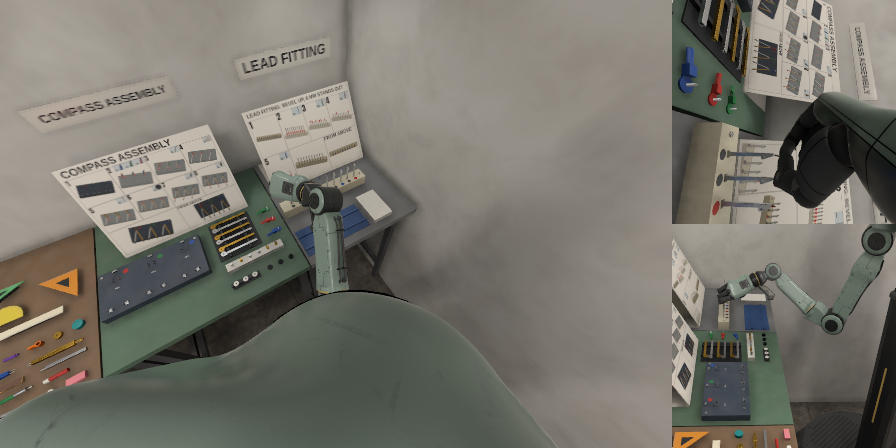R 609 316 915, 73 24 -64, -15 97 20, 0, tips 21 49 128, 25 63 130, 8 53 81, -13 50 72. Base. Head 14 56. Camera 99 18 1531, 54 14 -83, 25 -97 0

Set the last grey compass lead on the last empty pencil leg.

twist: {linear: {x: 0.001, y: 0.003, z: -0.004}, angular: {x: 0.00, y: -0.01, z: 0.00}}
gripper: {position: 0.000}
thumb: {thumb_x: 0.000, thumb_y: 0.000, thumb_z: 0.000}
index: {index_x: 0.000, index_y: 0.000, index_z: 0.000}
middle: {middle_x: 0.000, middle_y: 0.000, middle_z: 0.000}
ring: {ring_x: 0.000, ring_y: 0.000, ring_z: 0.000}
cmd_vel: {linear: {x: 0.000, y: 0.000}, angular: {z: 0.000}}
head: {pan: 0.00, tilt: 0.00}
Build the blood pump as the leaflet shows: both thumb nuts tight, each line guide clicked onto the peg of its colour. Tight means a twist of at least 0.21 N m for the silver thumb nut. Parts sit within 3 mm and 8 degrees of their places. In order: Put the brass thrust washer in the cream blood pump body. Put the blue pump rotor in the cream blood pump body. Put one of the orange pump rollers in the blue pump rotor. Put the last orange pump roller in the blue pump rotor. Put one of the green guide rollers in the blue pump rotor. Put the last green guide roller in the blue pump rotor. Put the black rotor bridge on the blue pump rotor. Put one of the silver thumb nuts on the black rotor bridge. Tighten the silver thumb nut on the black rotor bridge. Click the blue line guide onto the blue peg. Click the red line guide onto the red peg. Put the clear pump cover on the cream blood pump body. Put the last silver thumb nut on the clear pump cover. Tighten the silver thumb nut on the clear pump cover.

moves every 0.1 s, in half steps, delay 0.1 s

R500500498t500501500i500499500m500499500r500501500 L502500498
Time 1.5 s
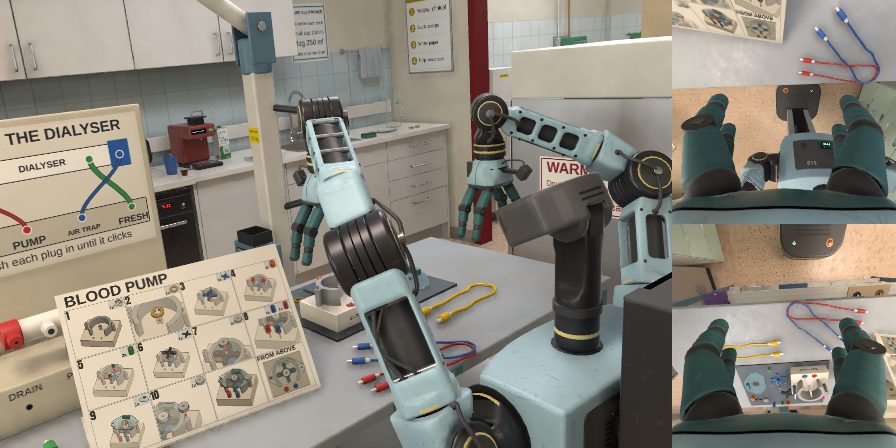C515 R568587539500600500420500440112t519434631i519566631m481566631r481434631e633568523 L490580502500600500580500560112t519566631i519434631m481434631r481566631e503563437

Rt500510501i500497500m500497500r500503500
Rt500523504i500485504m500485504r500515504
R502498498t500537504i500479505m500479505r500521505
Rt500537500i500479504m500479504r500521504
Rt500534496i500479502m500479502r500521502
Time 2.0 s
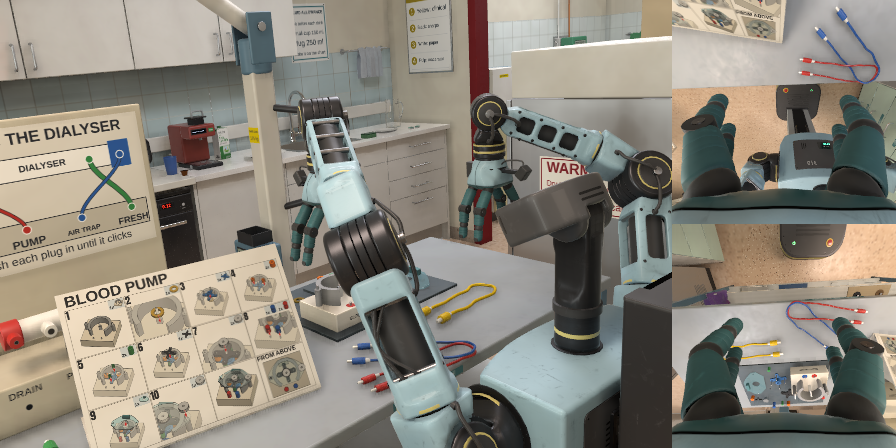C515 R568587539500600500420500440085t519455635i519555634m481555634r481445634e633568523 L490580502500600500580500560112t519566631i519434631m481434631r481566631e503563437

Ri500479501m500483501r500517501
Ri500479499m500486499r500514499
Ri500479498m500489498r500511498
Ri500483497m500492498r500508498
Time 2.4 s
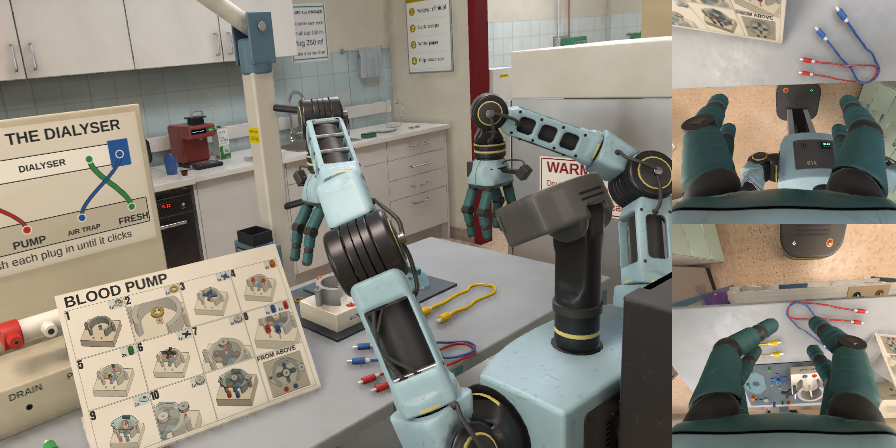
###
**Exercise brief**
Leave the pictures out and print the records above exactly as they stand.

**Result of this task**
R 609 316 915, 73 24 -64, -15 97 20, 0, tips 21 49 128, 25 63 130, 8 53 81, -13 50 72. Base. Head 14 56. Camera 99 18 1531, 54 14 -83, 25 -97 0

Set the last grey compass lead on the last empty pencil leg.

twist: {linear: {x: 0.001, y: 0.003, z: -0.004}, angular: {x: 0.00, y: -0.01, z: 0.00}}
gripper: {position: 0.000}
thumb: {thumb_x: 0.000, thumb_y: 0.000, thumb_z: 0.000}
index: {index_x: 0.000, index_y: 0.000, index_z: 0.000}
middle: {middle_x: 0.000, middle_y: 0.000, middle_z: 0.000}
ring: {ring_x: 0.000, ring_y: 0.000, ring_z: 0.000}
cmd_vel: {linear: {x: 0.000, y: 0.000}, angular: {z: 0.000}}
head: {pan: 0.00, tilt: 0.00}
Build the blood pump as the leaflet shows: both thumb nuts tight, each line guide clicked onto the peg of its colour. Tight means a twist of at least 0.21 N m for the silver thumb nut. Parts sit within 3 mm and 8 degrees of their places. In order: Put the brass thrust washer in the cream blood pump body. Put the blue pump rotor in the cream blood pump body. Put one of the orange pump rollers in the blue pump rotor. Put the last orange pump roller in the blue pump rotor. Put one of the green guide rollers in the blue pump rotor. Put the last green guide roller in the blue pump rotor. Put the black rotor bridge on the blue pump rotor. Put one of the silver thumb nuts on the black rotor bridge. Tighten the silver thumb nut on the black rotor bridge. Click the blue line guide onto the blue peg. Click the red line guide onto the red peg. Put the clear pump cover on the cream blood pump body. Put the last silver thumb nut on the clear pump cover. Tighten the silver thumb nut on the clear pump cover.

moves every 0.1 s, in half steps, delay 0.1 s

R500500498t500501500i500499500m500499500r500501500 L502500498
Time 1.5 s
C515 R568587539500600500420500440112t519434631i519566631m481566631r481434631e633568523 L490580502500600500580500560112t519566631i519434631m481434631r481566631e503563437

Rt500510501i500497500m500497500r500503500
Rt500523504i500485504m500485504r500515504
R502498498t500537504i500479505m500479505r500521505
Rt500537500i500479504m500479504r500521504
Rt500534496i500479502m500479502r500521502
Time 2.0 s
C515 R568587539500600500420500440085t519455635i519555634m481555634r481445634e633568523 L490580502500600500580500560112t519566631i519434631m481434631r481566631e503563437

Ri500479501m500483501r500517501
Ri500479499m500486499r500514499
Ri500479498m500489498r500511498
Ri500483497m500492498r500508498
Time 2.4 s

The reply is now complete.